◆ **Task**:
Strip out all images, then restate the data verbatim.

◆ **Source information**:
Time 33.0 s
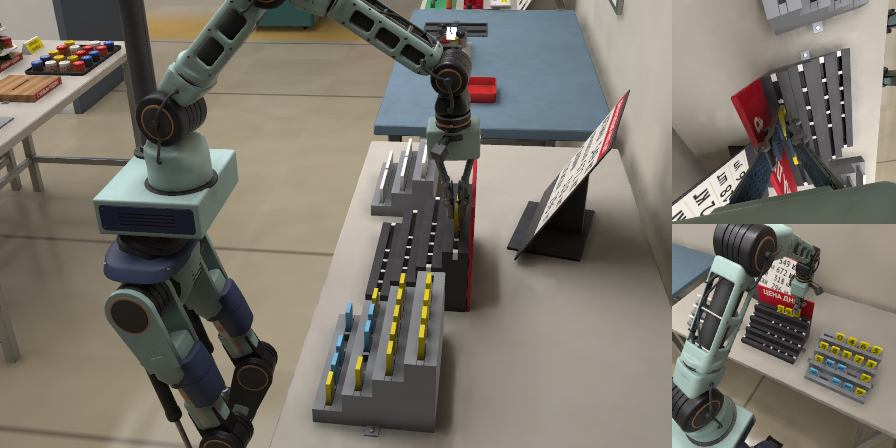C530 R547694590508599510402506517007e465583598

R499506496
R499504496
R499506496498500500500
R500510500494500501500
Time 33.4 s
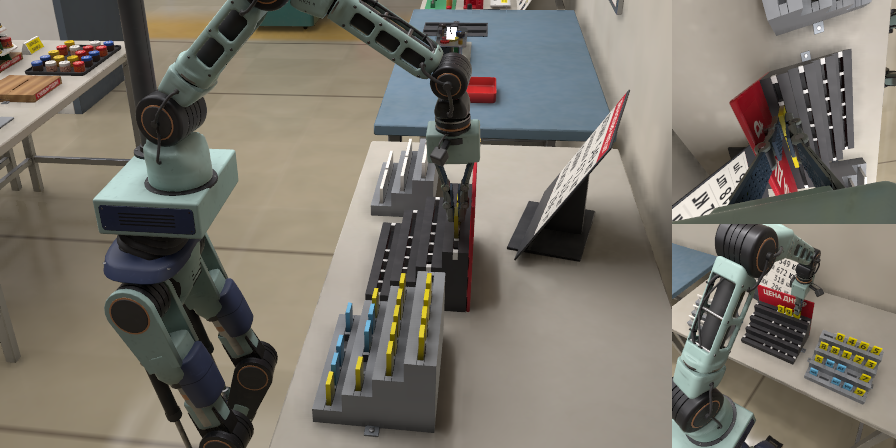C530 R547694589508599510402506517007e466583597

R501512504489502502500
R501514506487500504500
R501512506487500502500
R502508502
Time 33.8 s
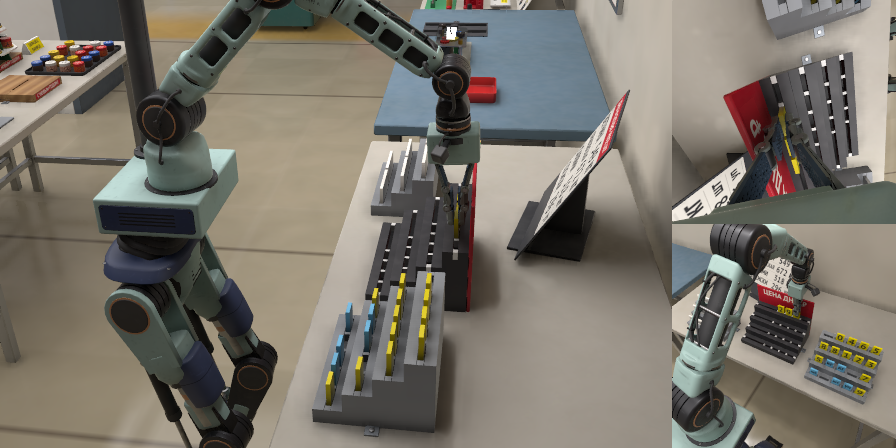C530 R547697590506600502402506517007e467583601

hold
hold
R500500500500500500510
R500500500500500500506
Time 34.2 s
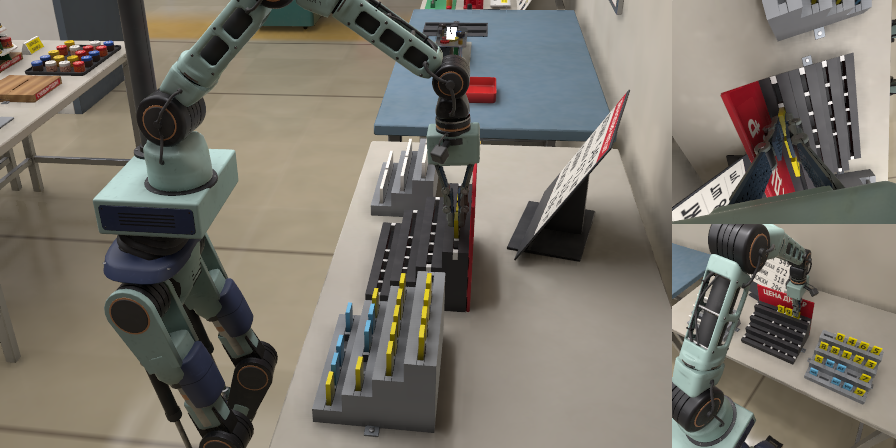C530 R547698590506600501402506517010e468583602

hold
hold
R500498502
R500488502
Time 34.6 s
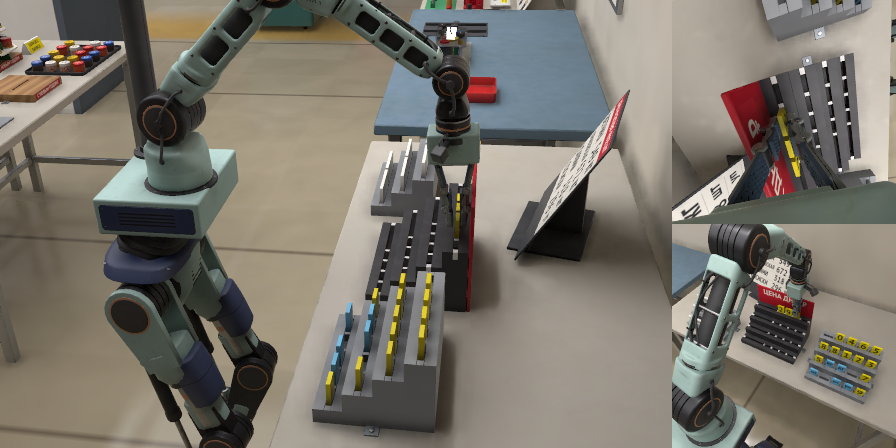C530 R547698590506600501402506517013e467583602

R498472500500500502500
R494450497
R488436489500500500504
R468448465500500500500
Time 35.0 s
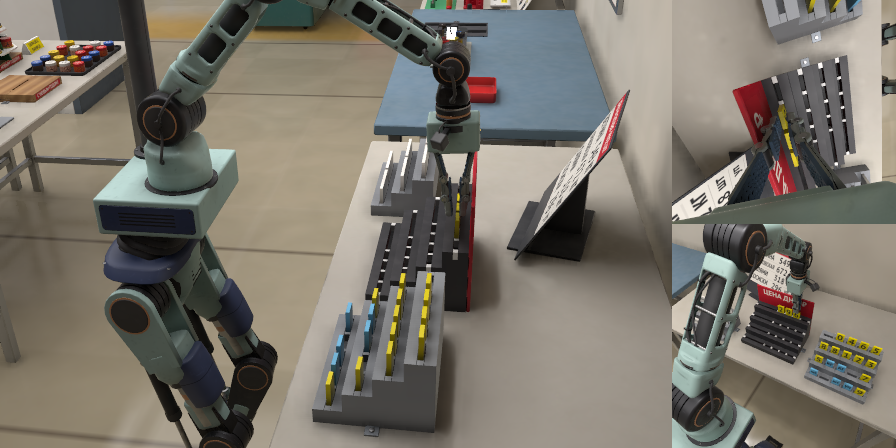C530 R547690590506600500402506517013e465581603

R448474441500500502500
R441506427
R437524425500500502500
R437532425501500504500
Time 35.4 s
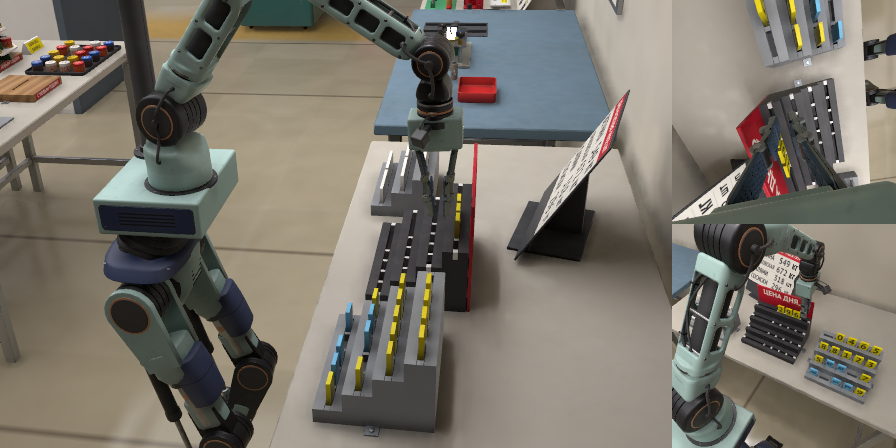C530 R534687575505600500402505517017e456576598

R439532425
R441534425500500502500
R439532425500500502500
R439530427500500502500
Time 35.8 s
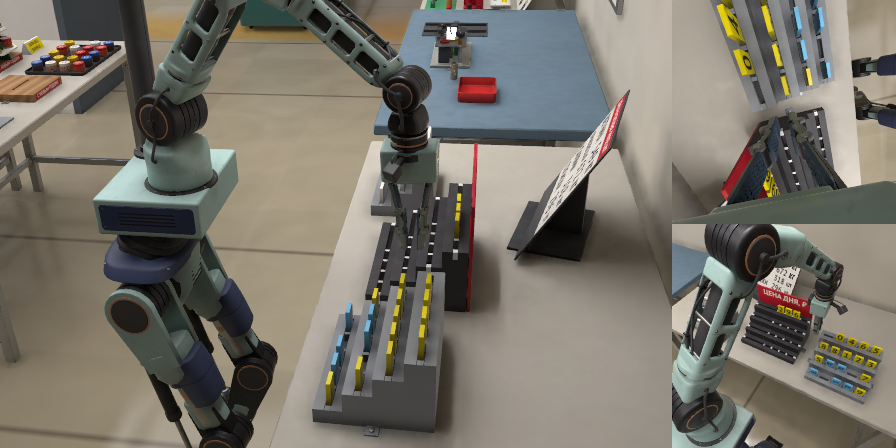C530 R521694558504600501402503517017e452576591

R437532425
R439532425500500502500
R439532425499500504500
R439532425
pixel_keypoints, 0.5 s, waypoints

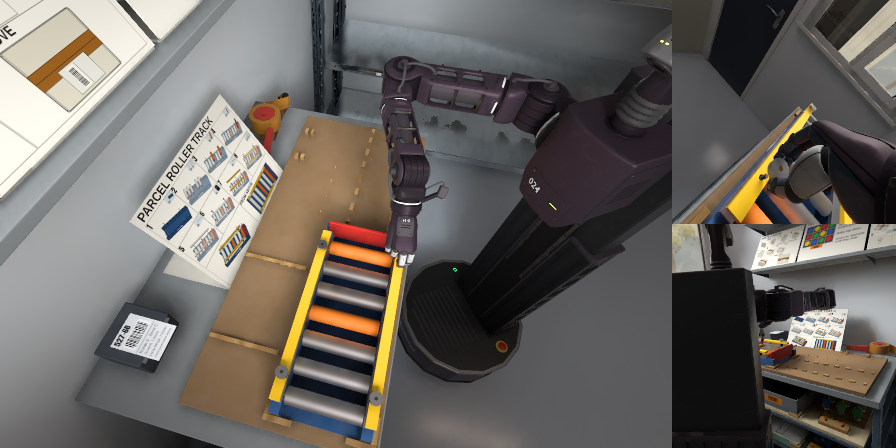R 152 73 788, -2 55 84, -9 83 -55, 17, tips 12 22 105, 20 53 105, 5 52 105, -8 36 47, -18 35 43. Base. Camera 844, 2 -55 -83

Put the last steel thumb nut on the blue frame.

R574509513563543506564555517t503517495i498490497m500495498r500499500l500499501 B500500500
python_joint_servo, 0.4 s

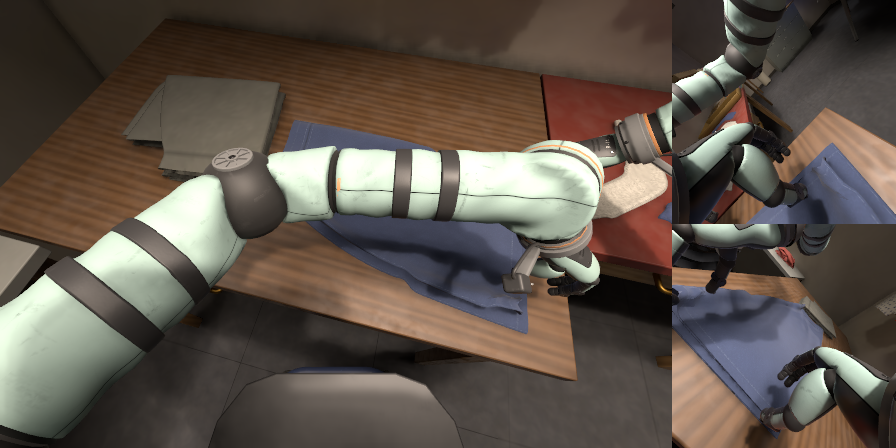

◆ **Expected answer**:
Time 33.0 s
C530 R547694590508599510402506517007e465583598

R499506496
R499504496
R499506496498500500500
R500510500494500501500
Time 33.4 s
C530 R547694589508599510402506517007e466583597

R501512504489502502500
R501514506487500504500
R501512506487500502500
R502508502
Time 33.8 s
C530 R547697590506600502402506517007e467583601

hold
hold
R500500500500500500510
R500500500500500500506
Time 34.2 s
C530 R547698590506600501402506517010e468583602

hold
hold
R500498502
R500488502
Time 34.6 s
C530 R547698590506600501402506517013e467583602

R498472500500500502500
R494450497
R488436489500500500504
R468448465500500500500
Time 35.0 s
C530 R547690590506600500402506517013e465581603

R448474441500500502500
R441506427
R437524425500500502500
R437532425501500504500
Time 35.4 s
C530 R534687575505600500402505517017e456576598

R439532425
R441534425500500502500
R439532425500500502500
R439530427500500502500
Time 35.8 s
C530 R521694558504600501402503517017e452576591

R437532425
R439532425500500502500
R439532425499500504500
R439532425
pixel_keypoints, 0.5 s, waypoints

R 152 73 788, -2 55 84, -9 83 -55, 17, tips 12 22 105, 20 53 105, 5 52 105, -8 36 47, -18 35 43. Base. Camera 844, 2 -55 -83

Put the last steel thumb nut on the blue frame.

R574509513563543506564555517t503517495i498490497m500495498r500499500l500499501 B500500500
python_joint_servo, 0.4 s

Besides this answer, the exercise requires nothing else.